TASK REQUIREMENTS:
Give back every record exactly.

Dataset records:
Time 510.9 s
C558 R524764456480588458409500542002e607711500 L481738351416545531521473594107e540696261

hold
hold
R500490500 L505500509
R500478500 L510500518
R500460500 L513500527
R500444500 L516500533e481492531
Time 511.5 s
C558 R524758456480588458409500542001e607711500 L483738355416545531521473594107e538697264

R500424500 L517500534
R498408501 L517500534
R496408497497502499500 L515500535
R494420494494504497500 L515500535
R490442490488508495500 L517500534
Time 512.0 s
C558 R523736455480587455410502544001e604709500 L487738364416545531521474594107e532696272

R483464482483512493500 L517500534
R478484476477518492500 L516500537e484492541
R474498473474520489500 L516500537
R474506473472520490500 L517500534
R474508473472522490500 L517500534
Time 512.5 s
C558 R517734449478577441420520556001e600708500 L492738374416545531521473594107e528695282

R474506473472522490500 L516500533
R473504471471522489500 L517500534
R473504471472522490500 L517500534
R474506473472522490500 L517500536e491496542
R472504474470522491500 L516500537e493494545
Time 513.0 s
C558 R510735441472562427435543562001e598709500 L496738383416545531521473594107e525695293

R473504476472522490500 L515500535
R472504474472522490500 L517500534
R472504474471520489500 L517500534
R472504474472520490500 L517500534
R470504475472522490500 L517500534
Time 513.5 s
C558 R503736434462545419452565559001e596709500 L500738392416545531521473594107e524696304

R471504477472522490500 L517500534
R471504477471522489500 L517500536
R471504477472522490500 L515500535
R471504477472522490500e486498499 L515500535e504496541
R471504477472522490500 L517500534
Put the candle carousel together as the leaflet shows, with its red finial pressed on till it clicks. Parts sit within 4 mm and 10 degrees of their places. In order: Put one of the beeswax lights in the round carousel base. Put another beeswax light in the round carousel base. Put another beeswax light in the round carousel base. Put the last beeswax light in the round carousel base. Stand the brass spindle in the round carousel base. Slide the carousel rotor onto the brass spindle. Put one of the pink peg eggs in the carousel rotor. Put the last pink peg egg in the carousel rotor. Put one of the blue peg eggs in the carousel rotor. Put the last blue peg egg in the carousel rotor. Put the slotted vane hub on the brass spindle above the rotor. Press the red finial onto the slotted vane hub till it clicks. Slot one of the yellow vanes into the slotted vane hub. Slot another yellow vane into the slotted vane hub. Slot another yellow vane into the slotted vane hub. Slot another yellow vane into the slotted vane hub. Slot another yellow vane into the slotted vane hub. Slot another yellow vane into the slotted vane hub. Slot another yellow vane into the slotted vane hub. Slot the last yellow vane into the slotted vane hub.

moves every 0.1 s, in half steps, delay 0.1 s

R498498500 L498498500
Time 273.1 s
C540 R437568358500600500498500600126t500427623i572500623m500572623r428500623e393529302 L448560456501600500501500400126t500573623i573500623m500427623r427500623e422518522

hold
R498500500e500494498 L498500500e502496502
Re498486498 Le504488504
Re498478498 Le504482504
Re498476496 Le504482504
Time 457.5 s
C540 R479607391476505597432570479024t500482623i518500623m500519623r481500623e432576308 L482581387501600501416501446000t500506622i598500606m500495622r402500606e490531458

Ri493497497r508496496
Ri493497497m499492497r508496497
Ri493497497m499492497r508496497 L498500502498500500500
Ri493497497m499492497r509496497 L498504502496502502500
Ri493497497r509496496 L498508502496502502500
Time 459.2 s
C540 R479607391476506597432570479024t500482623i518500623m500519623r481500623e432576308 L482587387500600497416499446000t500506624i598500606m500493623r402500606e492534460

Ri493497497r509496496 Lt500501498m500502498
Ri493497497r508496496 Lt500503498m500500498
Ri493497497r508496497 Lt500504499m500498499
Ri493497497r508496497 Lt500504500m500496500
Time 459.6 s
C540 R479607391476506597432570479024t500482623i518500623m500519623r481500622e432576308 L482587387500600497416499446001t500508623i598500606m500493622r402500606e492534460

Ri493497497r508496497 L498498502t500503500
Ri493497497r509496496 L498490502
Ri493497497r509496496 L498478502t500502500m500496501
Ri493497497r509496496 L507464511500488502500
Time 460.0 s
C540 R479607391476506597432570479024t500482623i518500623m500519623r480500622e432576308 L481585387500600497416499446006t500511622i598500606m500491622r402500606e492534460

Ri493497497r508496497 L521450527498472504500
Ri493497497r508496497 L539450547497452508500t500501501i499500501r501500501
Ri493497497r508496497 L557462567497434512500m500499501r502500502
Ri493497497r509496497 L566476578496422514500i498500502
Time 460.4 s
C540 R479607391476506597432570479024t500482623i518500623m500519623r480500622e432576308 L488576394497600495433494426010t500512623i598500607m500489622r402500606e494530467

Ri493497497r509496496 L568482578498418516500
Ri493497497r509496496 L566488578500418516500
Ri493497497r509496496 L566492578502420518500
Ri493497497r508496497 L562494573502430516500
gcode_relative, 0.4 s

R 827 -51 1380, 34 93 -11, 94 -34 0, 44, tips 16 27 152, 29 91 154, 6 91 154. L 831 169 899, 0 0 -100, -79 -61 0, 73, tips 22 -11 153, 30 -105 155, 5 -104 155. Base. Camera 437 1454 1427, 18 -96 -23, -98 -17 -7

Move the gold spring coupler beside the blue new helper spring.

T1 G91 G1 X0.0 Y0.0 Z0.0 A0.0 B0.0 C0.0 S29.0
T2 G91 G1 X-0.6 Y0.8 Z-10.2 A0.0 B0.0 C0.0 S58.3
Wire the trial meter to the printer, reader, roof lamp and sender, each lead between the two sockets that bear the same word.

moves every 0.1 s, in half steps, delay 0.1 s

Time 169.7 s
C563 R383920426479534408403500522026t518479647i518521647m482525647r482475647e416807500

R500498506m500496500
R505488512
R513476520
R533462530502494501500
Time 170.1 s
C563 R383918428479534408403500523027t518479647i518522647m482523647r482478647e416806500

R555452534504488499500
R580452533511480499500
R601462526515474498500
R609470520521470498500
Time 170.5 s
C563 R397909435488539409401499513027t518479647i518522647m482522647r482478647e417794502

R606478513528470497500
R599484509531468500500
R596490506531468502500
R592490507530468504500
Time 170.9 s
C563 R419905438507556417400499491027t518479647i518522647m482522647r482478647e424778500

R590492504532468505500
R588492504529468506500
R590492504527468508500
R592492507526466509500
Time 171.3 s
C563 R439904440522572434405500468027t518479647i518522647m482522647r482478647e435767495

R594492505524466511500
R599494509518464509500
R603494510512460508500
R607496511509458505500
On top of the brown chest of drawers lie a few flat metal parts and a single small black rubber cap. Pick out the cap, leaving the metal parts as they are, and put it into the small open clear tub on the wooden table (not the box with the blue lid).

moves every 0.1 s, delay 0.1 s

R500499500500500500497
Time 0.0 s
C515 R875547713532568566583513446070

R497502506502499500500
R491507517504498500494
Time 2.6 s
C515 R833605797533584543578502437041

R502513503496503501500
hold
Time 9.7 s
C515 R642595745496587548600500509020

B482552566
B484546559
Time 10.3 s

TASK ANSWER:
Time 510.9 s
C558 R524764456480588458409500542002e607711500 L481738351416545531521473594107e540696261

hold
hold
R500490500 L505500509
R500478500 L510500518
R500460500 L513500527
R500444500 L516500533e481492531
Time 511.5 s
C558 R524758456480588458409500542001e607711500 L483738355416545531521473594107e538697264

R500424500 L517500534
R498408501 L517500534
R496408497497502499500 L515500535
R494420494494504497500 L515500535
R490442490488508495500 L517500534
Time 512.0 s
C558 R523736455480587455410502544001e604709500 L487738364416545531521474594107e532696272

R483464482483512493500 L517500534
R478484476477518492500 L516500537e484492541
R474498473474520489500 L516500537
R474506473472520490500 L517500534
R474508473472522490500 L517500534
Time 512.5 s
C558 R517734449478577441420520556001e600708500 L492738374416545531521473594107e528695282

R474506473472522490500 L516500533
R473504471471522489500 L517500534
R473504471472522490500 L517500534
R474506473472522490500 L517500536e491496542
R472504474470522491500 L516500537e493494545
Time 513.0 s
C558 R510735441472562427435543562001e598709500 L496738383416545531521473594107e525695293

R473504476472522490500 L515500535
R472504474472522490500 L517500534
R472504474471520489500 L517500534
R472504474472520490500 L517500534
R470504475472522490500 L517500534
Time 513.5 s
C558 R503736434462545419452565559001e596709500 L500738392416545531521473594107e524696304

R471504477472522490500 L517500534
R471504477471522489500 L517500536
R471504477472522490500 L515500535
R471504477472522490500e486498499 L515500535e504496541
R471504477472522490500 L517500534
Put the candle carousel together as the leaflet shows, with its red finial pressed on till it clicks. Parts sit within 4 mm and 10 degrees of their places. In order: Put one of the beeswax lights in the round carousel base. Put another beeswax light in the round carousel base. Put another beeswax light in the round carousel base. Put the last beeswax light in the round carousel base. Stand the brass spindle in the round carousel base. Slide the carousel rotor onto the brass spindle. Put one of the pink peg eggs in the carousel rotor. Put the last pink peg egg in the carousel rotor. Put one of the blue peg eggs in the carousel rotor. Put the last blue peg egg in the carousel rotor. Put the slotted vane hub on the brass spindle above the rotor. Press the red finial onto the slotted vane hub till it clicks. Slot one of the yellow vanes into the slotted vane hub. Slot another yellow vane into the slotted vane hub. Slot another yellow vane into the slotted vane hub. Slot another yellow vane into the slotted vane hub. Slot another yellow vane into the slotted vane hub. Slot another yellow vane into the slotted vane hub. Slot another yellow vane into the slotted vane hub. Slot the last yellow vane into the slotted vane hub.

moves every 0.1 s, in half steps, delay 0.1 s

R498498500 L498498500
Time 273.1 s
C540 R437568358500600500498500600126t500427623i572500623m500572623r428500623e393529302 L448560456501600500501500400126t500573623i573500623m500427623r427500623e422518522

hold
R498500500e500494498 L498500500e502496502
Re498486498 Le504488504
Re498478498 Le504482504
Re498476496 Le504482504
Time 457.5 s
C540 R479607391476505597432570479024t500482623i518500623m500519623r481500623e432576308 L482581387501600501416501446000t500506622i598500606m500495622r402500606e490531458

Ri493497497r508496496
Ri493497497m499492497r508496497
Ri493497497m499492497r508496497 L498500502498500500500
Ri493497497m499492497r509496497 L498504502496502502500
Ri493497497r509496496 L498508502496502502500
Time 459.2 s
C540 R479607391476506597432570479024t500482623i518500623m500519623r481500623e432576308 L482587387500600497416499446000t500506624i598500606m500493623r402500606e492534460

Ri493497497r509496496 Lt500501498m500502498
Ri493497497r508496496 Lt500503498m500500498
Ri493497497r508496497 Lt500504499m500498499
Ri493497497r508496497 Lt500504500m500496500
Time 459.6 s
C540 R479607391476506597432570479024t500482623i518500623m500519623r481500622e432576308 L482587387500600497416499446001t500508623i598500606m500493622r402500606e492534460

Ri493497497r508496497 L498498502t500503500
Ri493497497r509496496 L498490502
Ri493497497r509496496 L498478502t500502500m500496501
Ri493497497r509496496 L507464511500488502500
Time 460.0 s
C540 R479607391476506597432570479024t500482623i518500623m500519623r480500622e432576308 L481585387500600497416499446006t500511622i598500606m500491622r402500606e492534460

Ri493497497r508496497 L521450527498472504500
Ri493497497r508496497 L539450547497452508500t500501501i499500501r501500501
Ri493497497r508496497 L557462567497434512500m500499501r502500502
Ri493497497r509496497 L566476578496422514500i498500502
Time 460.4 s
C540 R479607391476506597432570479024t500482623i518500623m500519623r480500622e432576308 L488576394497600495433494426010t500512623i598500607m500489622r402500606e494530467

Ri493497497r509496496 L568482578498418516500
Ri493497497r509496496 L566488578500418516500
Ri493497497r509496496 L566492578502420518500
Ri493497497r508496497 L562494573502430516500
gcode_relative, 0.4 s

R 827 -51 1380, 34 93 -11, 94 -34 0, 44, tips 16 27 152, 29 91 154, 6 91 154. L 831 169 899, 0 0 -100, -79 -61 0, 73, tips 22 -11 153, 30 -105 155, 5 -104 155. Base. Camera 437 1454 1427, 18 -96 -23, -98 -17 -7

Move the gold spring coupler beside the blue new helper spring.

T1 G91 G1 X0.0 Y0.0 Z0.0 A0.0 B0.0 C0.0 S29.0
T2 G91 G1 X-0.6 Y0.8 Z-10.2 A0.0 B0.0 C0.0 S58.3
Wire the trial meter to the printer, reader, roof lamp and sender, each lead between the two sockets that bear the same word.

moves every 0.1 s, in half steps, delay 0.1 s

Time 169.7 s
C563 R383920426479534408403500522026t518479647i518521647m482525647r482475647e416807500

R500498506m500496500
R505488512
R513476520
R533462530502494501500
Time 170.1 s
C563 R383918428479534408403500523027t518479647i518522647m482523647r482478647e416806500

R555452534504488499500
R580452533511480499500
R601462526515474498500
R609470520521470498500
Time 170.5 s
C563 R397909435488539409401499513027t518479647i518522647m482522647r482478647e417794502

R606478513528470497500
R599484509531468500500
R596490506531468502500
R592490507530468504500
Time 170.9 s
C563 R419905438507556417400499491027t518479647i518522647m482522647r482478647e424778500

R590492504532468505500
R588492504529468506500
R590492504527468508500
R592492507526466509500
Time 171.3 s
C563 R439904440522572434405500468027t518479647i518522647m482522647r482478647e435767495

R594492505524466511500
R599494509518464509500
R603494510512460508500
R607496511509458505500
On top of the brown chest of drawers lie a few flat metal parts and a single small black rubber cap. Pick out the cap, leaving the metal parts as they are, and put it into the small open clear tub on the wooden table (not the box with the blue lid).

moves every 0.1 s, delay 0.1 s

R500499500500500500497
Time 0.0 s
C515 R875547713532568566583513446070

R497502506502499500500
R491507517504498500494
Time 2.6 s
C515 R833605797533584543578502437041

R502513503496503501500
hold
Time 9.7 s
C515 R642595745496587548600500509020

B482552566
B484546559
Time 10.3 s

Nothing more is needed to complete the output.